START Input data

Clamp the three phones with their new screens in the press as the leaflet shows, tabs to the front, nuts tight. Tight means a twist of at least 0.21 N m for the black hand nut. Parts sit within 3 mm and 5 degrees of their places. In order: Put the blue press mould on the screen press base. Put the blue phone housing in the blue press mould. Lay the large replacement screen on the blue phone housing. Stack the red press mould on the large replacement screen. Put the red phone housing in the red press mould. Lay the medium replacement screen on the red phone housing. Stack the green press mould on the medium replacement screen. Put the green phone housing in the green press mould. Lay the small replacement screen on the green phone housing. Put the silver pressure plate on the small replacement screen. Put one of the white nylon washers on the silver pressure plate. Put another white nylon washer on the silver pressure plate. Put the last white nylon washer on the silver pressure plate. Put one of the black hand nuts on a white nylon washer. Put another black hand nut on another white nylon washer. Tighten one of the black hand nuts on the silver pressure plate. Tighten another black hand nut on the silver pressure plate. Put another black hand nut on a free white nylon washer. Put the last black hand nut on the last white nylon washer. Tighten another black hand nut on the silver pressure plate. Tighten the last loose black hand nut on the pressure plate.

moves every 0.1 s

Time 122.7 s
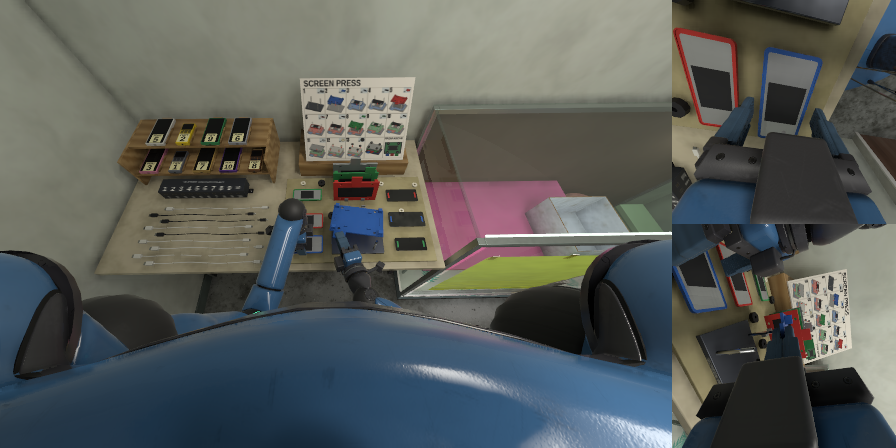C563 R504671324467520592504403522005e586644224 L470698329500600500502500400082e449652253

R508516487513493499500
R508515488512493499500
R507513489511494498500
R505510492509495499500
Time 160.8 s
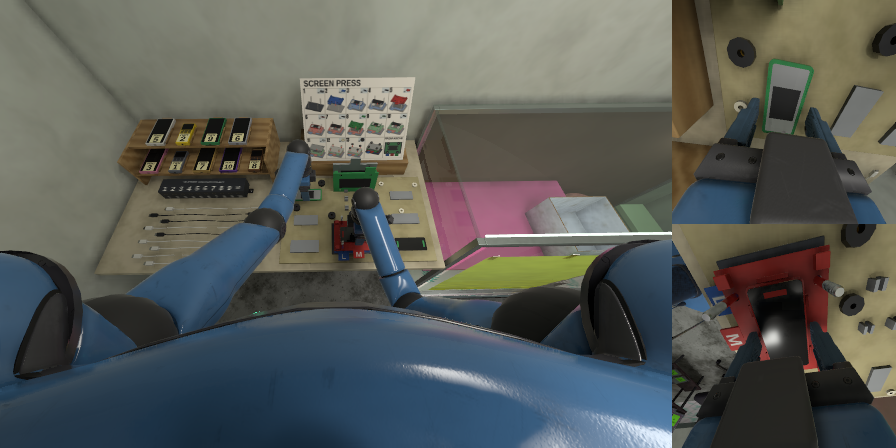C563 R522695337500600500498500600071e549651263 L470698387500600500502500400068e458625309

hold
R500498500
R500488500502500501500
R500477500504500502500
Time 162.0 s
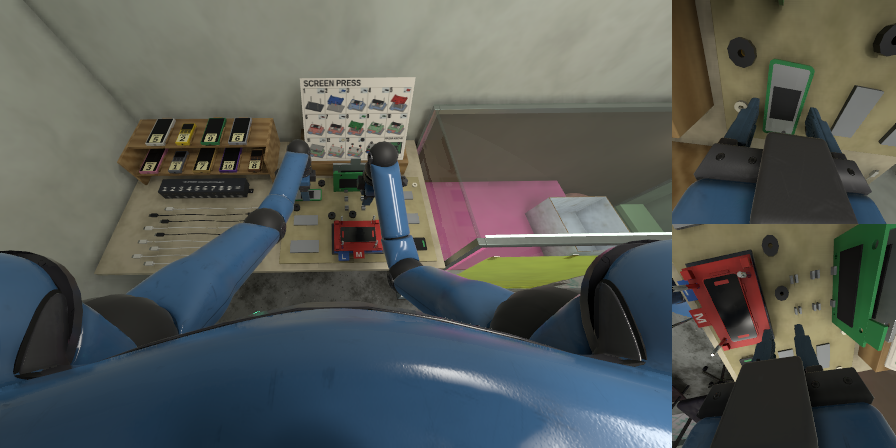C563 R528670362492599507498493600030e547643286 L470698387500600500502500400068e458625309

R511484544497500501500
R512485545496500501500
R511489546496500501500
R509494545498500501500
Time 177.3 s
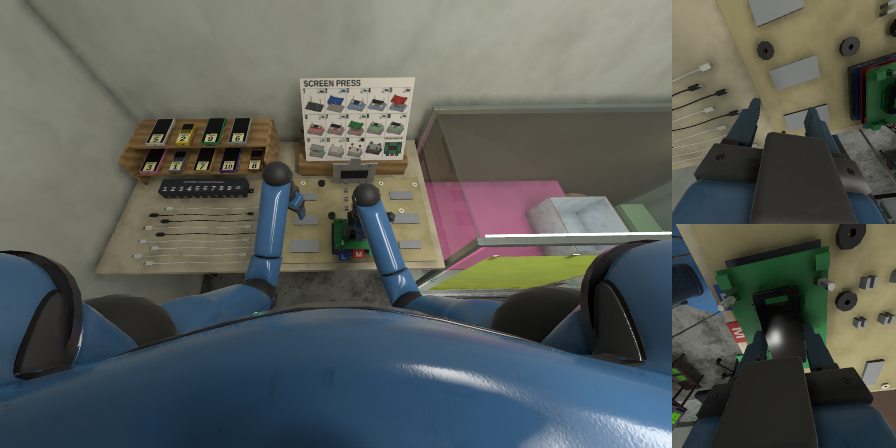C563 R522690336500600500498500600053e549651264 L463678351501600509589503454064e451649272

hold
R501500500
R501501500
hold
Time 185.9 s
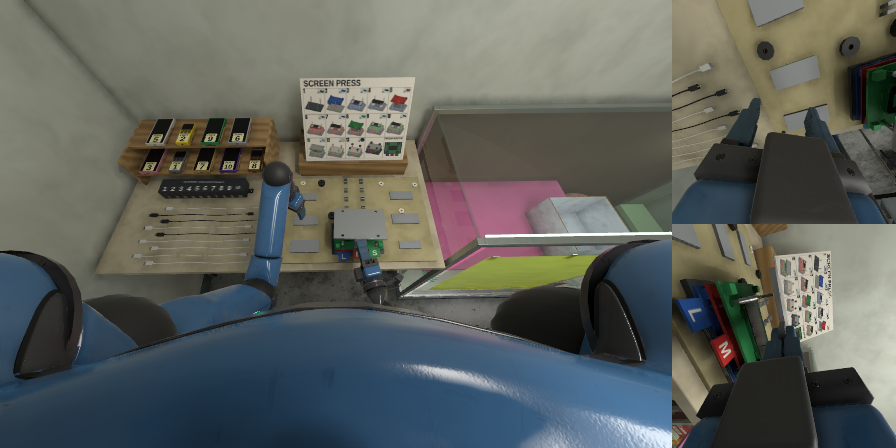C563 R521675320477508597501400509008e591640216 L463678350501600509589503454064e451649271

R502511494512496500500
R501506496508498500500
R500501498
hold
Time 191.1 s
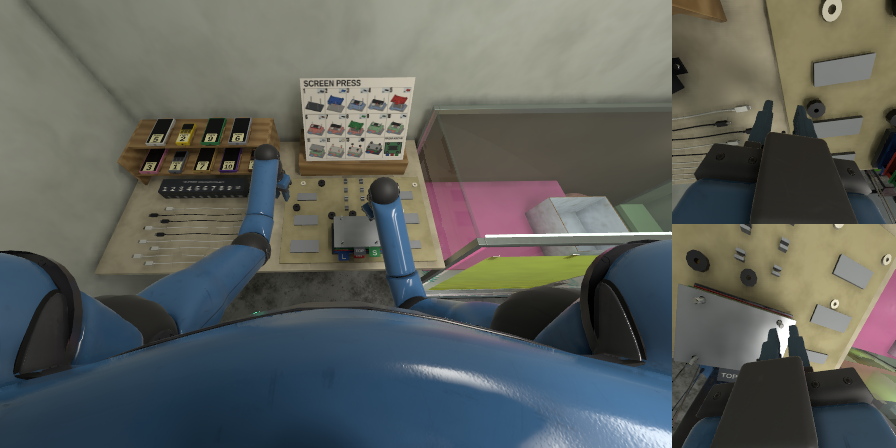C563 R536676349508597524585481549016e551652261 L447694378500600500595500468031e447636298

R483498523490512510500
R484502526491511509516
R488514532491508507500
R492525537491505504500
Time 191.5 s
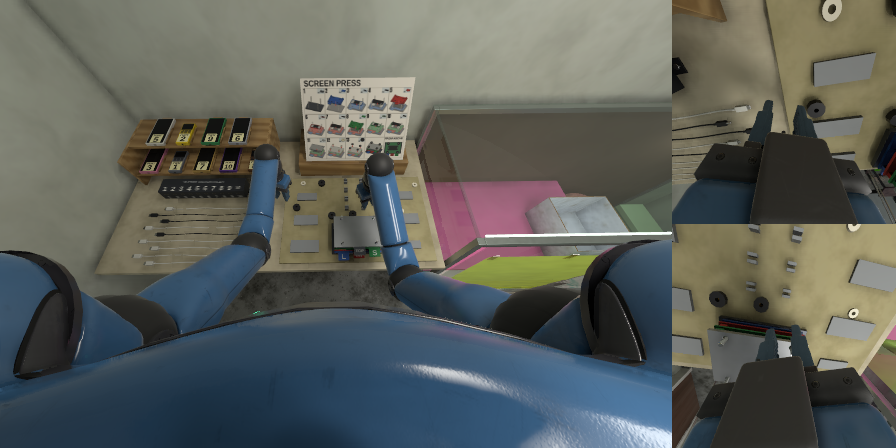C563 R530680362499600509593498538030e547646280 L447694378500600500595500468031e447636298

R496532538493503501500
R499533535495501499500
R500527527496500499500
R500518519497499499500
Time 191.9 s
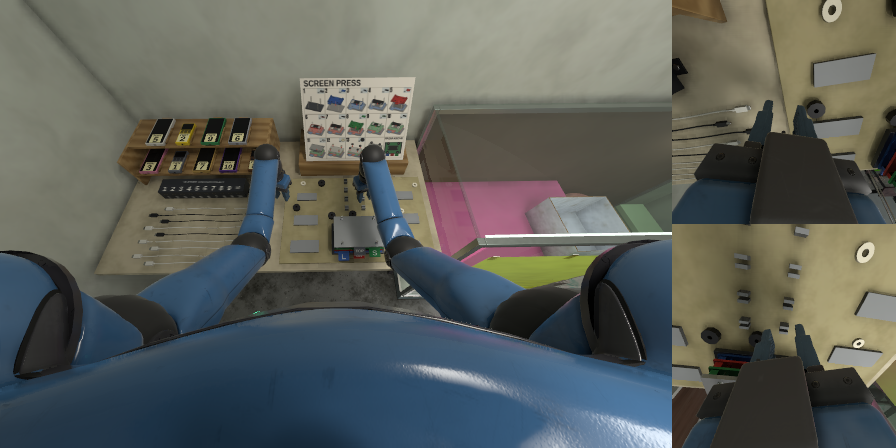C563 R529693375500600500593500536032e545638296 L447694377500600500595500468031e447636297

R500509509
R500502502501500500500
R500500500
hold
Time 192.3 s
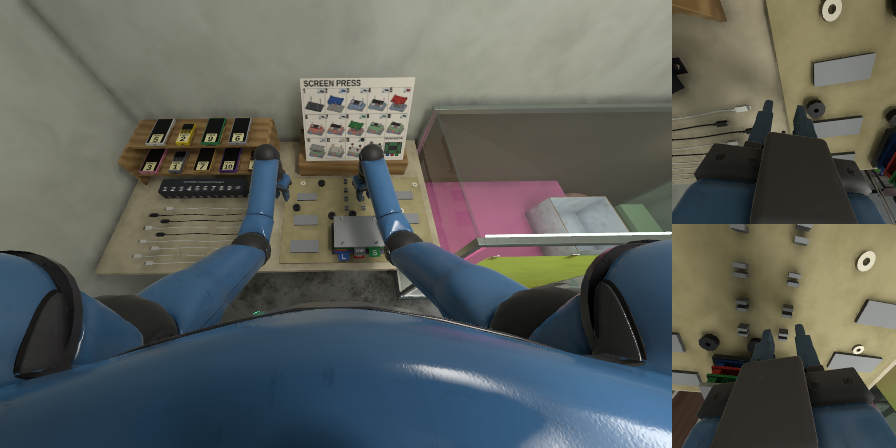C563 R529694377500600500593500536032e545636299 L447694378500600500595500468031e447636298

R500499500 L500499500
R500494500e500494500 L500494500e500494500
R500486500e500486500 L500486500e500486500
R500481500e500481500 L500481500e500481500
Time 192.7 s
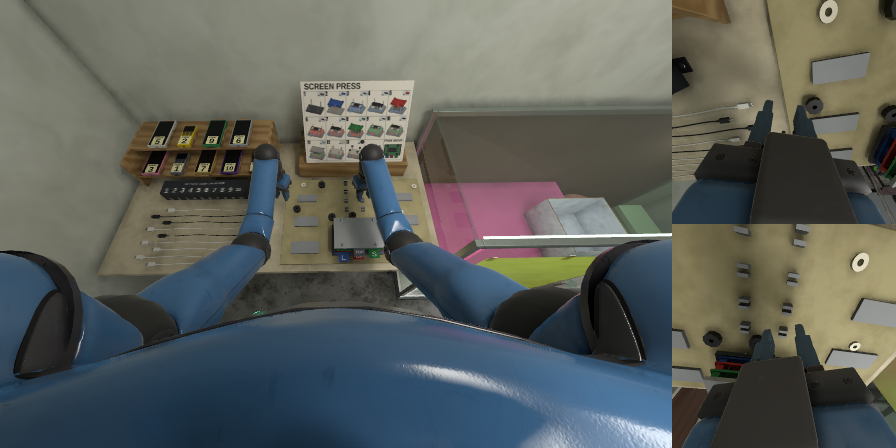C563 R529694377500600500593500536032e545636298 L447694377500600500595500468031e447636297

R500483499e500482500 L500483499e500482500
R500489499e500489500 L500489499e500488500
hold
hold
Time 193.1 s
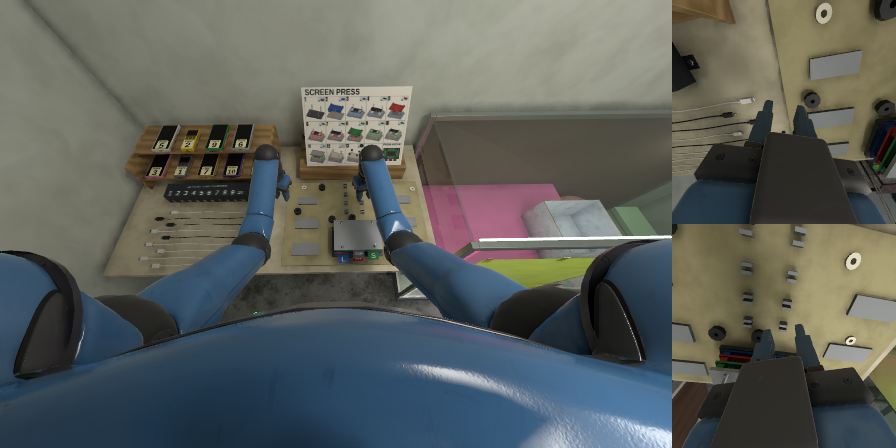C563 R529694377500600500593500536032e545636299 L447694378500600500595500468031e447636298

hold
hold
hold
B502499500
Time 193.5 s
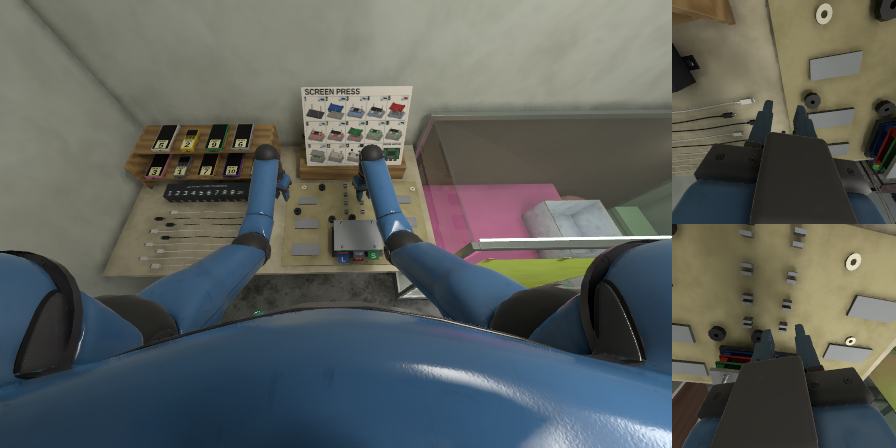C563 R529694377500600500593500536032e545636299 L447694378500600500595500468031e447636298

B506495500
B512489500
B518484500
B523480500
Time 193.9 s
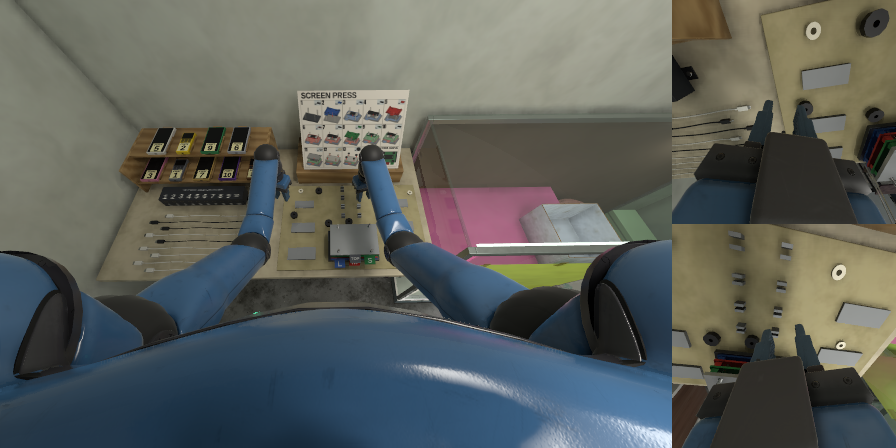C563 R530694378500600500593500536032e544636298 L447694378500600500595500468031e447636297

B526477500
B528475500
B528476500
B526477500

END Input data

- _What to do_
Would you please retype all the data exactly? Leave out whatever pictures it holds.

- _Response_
Clamp the three phones with their new screens in the press as the leaflet shows, tabs to the front, nuts tight. Tight means a twist of at least 0.21 N m for the black hand nut. Parts sit within 3 mm and 5 degrees of their places. In order: Put the blue press mould on the screen press base. Put the blue phone housing in the blue press mould. Lay the large replacement screen on the blue phone housing. Stack the red press mould on the large replacement screen. Put the red phone housing in the red press mould. Lay the medium replacement screen on the red phone housing. Stack the green press mould on the medium replacement screen. Put the green phone housing in the green press mould. Lay the small replacement screen on the green phone housing. Put the silver pressure plate on the small replacement screen. Put one of the white nylon washers on the silver pressure plate. Put another white nylon washer on the silver pressure plate. Put the last white nylon washer on the silver pressure plate. Put one of the black hand nuts on a white nylon washer. Put another black hand nut on another white nylon washer. Tighten one of the black hand nuts on the silver pressure plate. Tighten another black hand nut on the silver pressure plate. Put another black hand nut on a free white nylon washer. Put the last black hand nut on the last white nylon washer. Tighten another black hand nut on the silver pressure plate. Tighten the last loose black hand nut on the pressure plate.

moves every 0.1 s

Time 122.7 s
C563 R504671324467520592504403522005e586644224 L470698329500600500502500400082e449652253

R508516487513493499500
R508515488512493499500
R507513489511494498500
R505510492509495499500
Time 160.8 s
C563 R522695337500600500498500600071e549651263 L470698387500600500502500400068e458625309

hold
R500498500
R500488500502500501500
R500477500504500502500
Time 162.0 s
C563 R528670362492599507498493600030e547643286 L470698387500600500502500400068e458625309

R511484544497500501500
R512485545496500501500
R511489546496500501500
R509494545498500501500
Time 177.3 s
C563 R522690336500600500498500600053e549651264 L463678351501600509589503454064e451649272

hold
R501500500
R501501500
hold
Time 185.9 s
C563 R521675320477508597501400509008e591640216 L463678350501600509589503454064e451649271

R502511494512496500500
R501506496508498500500
R500501498
hold
Time 191.1 s
C563 R536676349508597524585481549016e551652261 L447694378500600500595500468031e447636298

R483498523490512510500
R484502526491511509516
R488514532491508507500
R492525537491505504500
Time 191.5 s
C563 R530680362499600509593498538030e547646280 L447694378500600500595500468031e447636298

R496532538493503501500
R499533535495501499500
R500527527496500499500
R500518519497499499500
Time 191.9 s
C563 R529693375500600500593500536032e545638296 L447694377500600500595500468031e447636297

R500509509
R500502502501500500500
R500500500
hold
Time 192.3 s
C563 R529694377500600500593500536032e545636299 L447694378500600500595500468031e447636298

R500499500 L500499500
R500494500e500494500 L500494500e500494500
R500486500e500486500 L500486500e500486500
R500481500e500481500 L500481500e500481500
Time 192.7 s
C563 R529694377500600500593500536032e545636298 L447694377500600500595500468031e447636297

R500483499e500482500 L500483499e500482500
R500489499e500489500 L500489499e500488500
hold
hold
Time 193.1 s
C563 R529694377500600500593500536032e545636299 L447694378500600500595500468031e447636298

hold
hold
hold
B502499500
Time 193.5 s
C563 R529694377500600500593500536032e545636299 L447694378500600500595500468031e447636298

B506495500
B512489500
B518484500
B523480500
Time 193.9 s
C563 R530694378500600500593500536032e544636298 L447694378500600500595500468031e447636297

B526477500
B528475500
B528476500
B526477500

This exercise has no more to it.